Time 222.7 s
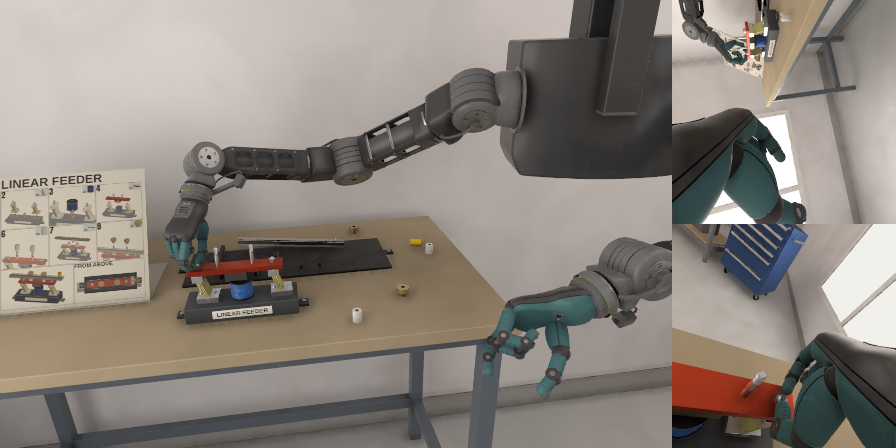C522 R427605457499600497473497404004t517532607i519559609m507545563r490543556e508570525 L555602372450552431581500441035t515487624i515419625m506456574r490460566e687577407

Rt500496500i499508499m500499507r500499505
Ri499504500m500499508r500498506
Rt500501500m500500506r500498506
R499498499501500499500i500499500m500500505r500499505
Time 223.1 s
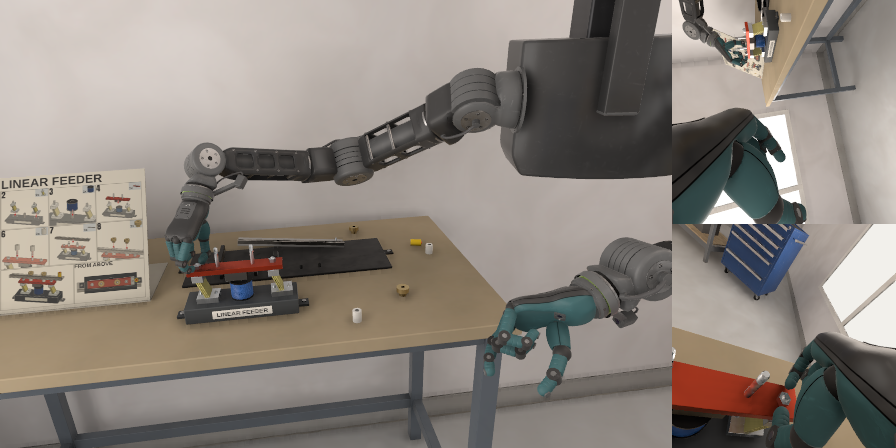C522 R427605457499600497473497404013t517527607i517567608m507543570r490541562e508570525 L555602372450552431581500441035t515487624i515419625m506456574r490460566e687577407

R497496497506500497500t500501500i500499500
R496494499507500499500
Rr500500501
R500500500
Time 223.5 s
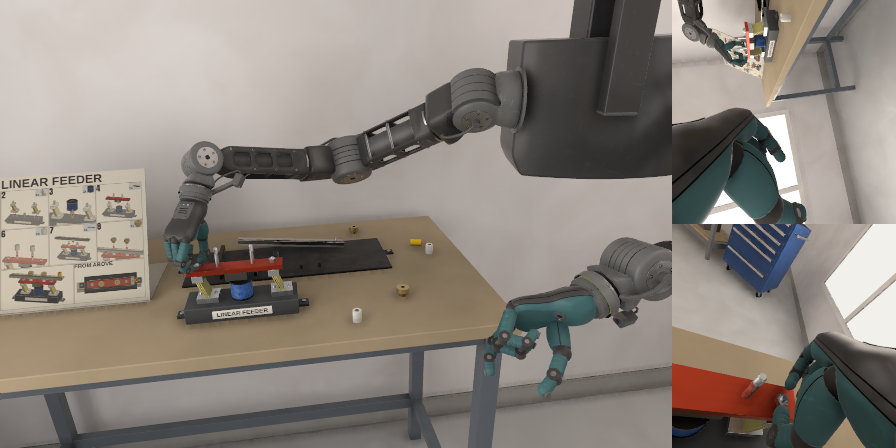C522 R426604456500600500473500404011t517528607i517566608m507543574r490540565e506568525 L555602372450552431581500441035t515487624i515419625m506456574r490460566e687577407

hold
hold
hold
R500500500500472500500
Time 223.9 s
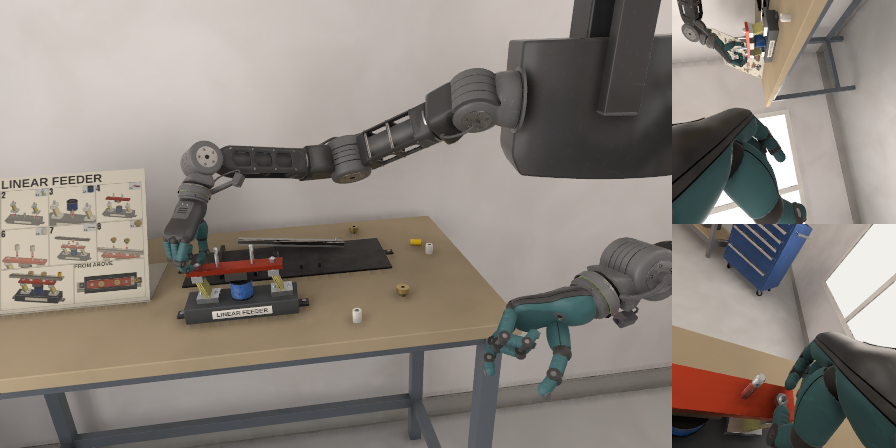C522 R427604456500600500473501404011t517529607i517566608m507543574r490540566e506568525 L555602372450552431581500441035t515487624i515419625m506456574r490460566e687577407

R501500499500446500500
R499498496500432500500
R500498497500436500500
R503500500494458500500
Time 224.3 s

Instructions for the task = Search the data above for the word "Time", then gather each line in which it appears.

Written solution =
Time 222.7 s
Time 223.1 s
Time 223.5 s
Time 223.9 s
Time 224.3 s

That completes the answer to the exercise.